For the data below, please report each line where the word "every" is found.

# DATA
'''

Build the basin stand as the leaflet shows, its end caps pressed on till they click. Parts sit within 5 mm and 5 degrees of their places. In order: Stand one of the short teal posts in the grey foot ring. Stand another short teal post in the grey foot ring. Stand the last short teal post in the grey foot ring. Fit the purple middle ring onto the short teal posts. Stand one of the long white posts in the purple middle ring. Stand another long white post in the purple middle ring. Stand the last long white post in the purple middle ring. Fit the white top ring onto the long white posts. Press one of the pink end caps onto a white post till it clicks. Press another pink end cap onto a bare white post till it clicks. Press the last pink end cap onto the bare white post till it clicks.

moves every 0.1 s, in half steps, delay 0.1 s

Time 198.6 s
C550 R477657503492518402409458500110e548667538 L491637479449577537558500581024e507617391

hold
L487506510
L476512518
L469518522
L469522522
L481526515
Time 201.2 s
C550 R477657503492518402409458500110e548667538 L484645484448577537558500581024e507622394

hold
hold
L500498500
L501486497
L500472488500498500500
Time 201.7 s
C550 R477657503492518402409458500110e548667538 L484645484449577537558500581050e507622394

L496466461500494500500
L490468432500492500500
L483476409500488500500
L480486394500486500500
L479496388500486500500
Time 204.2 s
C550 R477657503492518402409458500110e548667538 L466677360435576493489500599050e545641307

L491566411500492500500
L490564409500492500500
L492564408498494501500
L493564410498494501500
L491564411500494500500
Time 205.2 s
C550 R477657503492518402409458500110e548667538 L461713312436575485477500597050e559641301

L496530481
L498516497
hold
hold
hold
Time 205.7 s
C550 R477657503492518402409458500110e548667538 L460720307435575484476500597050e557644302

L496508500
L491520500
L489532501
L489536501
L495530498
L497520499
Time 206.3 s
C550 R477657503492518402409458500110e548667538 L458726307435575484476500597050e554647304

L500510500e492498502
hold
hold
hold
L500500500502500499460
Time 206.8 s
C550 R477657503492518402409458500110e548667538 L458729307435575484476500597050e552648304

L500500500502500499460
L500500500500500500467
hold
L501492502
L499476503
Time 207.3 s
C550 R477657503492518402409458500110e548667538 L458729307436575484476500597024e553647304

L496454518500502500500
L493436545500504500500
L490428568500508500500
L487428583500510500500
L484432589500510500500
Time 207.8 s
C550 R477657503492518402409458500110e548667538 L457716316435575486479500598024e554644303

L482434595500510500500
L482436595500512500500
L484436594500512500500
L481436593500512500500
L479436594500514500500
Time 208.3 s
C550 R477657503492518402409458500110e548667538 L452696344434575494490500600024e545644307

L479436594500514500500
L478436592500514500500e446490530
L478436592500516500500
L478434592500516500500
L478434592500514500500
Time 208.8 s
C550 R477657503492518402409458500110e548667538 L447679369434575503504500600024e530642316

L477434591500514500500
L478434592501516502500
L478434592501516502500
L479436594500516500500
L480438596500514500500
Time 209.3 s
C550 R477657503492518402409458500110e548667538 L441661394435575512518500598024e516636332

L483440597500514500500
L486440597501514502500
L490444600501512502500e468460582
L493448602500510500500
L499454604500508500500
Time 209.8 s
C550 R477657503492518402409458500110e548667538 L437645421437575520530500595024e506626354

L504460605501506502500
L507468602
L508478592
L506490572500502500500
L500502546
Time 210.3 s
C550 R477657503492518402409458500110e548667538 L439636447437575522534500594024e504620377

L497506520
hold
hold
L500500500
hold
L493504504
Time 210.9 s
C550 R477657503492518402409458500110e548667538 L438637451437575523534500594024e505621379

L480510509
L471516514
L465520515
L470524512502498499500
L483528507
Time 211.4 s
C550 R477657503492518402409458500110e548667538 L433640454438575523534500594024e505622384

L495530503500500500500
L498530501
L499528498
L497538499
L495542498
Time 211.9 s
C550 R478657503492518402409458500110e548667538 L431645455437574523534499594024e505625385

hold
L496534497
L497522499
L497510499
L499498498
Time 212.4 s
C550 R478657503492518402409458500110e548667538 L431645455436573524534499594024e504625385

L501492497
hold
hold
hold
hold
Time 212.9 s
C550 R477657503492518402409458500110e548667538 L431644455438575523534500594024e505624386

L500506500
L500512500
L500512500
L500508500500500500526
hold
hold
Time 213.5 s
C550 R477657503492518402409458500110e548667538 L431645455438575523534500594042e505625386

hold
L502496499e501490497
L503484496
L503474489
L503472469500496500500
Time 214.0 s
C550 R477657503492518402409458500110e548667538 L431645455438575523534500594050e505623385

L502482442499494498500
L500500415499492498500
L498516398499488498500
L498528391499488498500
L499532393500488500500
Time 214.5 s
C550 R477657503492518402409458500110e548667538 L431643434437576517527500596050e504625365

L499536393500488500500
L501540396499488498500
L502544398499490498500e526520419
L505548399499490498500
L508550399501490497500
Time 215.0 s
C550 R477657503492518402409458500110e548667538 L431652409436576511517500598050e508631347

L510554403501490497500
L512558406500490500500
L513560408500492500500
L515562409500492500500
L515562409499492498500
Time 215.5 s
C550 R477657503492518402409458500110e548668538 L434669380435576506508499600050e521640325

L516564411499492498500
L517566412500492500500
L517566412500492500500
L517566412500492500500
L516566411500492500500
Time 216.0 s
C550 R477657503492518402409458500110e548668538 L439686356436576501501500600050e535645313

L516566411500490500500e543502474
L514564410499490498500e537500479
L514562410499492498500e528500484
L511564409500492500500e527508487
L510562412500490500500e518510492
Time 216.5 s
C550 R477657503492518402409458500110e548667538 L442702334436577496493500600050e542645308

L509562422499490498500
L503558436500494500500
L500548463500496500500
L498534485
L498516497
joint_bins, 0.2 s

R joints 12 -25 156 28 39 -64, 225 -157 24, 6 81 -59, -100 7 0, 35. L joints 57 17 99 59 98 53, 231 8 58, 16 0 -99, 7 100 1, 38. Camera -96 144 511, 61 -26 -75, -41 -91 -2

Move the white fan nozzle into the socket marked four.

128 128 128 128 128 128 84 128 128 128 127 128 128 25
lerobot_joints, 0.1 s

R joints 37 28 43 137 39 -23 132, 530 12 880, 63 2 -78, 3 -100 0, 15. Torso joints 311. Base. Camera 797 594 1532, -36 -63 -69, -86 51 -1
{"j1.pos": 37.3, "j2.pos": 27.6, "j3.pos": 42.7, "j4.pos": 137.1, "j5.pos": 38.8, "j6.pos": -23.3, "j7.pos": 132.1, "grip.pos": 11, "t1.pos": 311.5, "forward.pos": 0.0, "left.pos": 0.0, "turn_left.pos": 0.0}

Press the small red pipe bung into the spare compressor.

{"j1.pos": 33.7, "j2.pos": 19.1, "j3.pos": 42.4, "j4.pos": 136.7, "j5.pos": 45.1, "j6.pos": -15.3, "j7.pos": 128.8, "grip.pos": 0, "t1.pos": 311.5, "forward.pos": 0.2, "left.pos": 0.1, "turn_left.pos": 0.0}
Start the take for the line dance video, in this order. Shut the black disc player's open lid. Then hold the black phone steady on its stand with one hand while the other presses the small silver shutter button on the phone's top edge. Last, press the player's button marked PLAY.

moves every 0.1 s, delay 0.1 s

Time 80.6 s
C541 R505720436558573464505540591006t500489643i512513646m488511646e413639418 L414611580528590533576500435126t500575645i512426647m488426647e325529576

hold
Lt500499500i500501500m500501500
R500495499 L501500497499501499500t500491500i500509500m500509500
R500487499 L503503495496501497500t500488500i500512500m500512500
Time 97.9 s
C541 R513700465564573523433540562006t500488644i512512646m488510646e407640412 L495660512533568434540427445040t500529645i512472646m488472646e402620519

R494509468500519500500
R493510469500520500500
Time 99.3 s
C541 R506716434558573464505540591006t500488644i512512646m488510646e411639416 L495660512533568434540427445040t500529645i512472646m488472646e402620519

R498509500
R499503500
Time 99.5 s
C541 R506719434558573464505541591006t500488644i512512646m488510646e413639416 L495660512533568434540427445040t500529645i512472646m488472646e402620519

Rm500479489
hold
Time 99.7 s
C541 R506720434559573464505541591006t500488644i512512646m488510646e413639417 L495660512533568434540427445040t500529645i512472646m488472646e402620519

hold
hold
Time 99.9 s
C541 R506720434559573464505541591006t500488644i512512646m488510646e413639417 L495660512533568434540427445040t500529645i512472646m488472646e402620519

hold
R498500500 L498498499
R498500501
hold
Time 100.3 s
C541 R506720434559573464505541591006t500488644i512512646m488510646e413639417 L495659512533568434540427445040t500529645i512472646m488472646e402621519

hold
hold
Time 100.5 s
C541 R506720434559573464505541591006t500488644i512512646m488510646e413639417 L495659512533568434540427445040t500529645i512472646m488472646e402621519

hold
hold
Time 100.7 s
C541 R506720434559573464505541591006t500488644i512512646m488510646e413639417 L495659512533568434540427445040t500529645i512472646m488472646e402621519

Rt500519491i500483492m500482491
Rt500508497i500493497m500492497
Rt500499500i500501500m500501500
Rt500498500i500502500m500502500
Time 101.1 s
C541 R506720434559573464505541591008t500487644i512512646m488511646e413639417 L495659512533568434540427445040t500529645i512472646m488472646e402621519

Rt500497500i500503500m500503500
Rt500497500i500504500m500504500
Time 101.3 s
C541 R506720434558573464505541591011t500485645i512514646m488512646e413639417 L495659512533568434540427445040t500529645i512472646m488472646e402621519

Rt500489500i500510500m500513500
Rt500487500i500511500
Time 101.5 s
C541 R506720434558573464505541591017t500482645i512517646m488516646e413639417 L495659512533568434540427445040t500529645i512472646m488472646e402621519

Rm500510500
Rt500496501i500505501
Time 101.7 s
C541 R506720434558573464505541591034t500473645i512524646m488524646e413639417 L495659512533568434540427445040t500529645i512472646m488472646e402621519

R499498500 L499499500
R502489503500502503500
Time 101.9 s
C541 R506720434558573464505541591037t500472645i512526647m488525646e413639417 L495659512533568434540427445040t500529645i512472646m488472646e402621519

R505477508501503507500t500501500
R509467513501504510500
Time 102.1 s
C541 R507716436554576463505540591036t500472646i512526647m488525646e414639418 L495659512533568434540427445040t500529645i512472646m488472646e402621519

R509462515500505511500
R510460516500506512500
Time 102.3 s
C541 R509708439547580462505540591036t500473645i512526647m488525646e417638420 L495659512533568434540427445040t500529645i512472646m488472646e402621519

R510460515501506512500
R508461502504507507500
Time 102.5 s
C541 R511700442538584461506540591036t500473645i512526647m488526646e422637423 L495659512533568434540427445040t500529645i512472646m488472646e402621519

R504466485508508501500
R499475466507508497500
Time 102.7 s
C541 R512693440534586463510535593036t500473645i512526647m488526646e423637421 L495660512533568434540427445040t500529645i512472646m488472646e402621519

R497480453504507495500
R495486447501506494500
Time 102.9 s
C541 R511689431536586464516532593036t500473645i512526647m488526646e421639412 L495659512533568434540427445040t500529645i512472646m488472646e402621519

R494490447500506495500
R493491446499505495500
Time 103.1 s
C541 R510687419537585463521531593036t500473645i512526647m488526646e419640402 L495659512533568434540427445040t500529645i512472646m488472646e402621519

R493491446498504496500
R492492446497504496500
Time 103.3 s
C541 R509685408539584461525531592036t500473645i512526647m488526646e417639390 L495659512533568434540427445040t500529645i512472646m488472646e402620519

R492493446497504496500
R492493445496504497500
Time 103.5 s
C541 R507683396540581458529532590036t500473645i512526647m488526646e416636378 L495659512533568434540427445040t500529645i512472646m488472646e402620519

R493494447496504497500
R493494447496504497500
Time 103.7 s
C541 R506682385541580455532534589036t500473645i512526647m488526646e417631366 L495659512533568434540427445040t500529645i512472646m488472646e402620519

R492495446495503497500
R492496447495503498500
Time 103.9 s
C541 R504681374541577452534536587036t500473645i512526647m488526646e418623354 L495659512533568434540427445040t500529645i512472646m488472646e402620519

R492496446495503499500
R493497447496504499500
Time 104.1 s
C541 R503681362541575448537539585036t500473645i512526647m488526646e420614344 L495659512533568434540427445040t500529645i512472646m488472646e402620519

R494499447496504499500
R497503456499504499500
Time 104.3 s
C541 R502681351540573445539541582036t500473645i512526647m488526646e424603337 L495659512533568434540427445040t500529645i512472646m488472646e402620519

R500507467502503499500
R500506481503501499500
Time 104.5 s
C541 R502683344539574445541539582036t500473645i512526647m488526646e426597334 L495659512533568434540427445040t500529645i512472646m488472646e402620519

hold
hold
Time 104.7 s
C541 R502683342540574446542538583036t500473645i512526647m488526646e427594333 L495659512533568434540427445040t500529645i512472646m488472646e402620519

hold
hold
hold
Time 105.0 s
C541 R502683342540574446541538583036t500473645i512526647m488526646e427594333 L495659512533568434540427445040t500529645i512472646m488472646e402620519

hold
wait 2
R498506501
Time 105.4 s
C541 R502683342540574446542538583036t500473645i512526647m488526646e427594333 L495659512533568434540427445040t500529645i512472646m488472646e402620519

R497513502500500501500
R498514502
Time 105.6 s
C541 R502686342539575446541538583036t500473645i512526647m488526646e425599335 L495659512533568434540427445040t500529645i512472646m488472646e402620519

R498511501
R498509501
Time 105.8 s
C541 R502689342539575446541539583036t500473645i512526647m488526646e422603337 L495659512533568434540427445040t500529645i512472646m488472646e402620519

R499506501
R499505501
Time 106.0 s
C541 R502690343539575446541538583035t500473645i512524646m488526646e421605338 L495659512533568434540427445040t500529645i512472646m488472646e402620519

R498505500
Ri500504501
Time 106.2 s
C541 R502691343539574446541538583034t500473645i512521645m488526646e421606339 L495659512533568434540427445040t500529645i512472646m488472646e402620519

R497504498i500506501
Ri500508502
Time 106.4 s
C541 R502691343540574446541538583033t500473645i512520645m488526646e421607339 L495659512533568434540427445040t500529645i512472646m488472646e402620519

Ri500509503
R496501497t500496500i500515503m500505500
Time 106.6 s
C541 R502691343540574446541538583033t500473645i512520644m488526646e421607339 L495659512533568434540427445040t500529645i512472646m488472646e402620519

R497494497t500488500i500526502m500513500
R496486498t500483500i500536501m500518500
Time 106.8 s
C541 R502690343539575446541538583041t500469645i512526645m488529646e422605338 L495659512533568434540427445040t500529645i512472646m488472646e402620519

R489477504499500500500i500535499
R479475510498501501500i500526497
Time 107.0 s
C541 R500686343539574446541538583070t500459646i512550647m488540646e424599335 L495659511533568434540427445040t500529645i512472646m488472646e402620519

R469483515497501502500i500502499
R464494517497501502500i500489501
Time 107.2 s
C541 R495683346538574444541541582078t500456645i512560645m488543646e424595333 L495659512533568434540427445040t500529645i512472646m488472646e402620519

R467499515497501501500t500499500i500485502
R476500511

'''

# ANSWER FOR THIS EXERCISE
moves every 0.1 s, in half steps, delay 0.1 s
moves every 0.1 s, delay 0.1 s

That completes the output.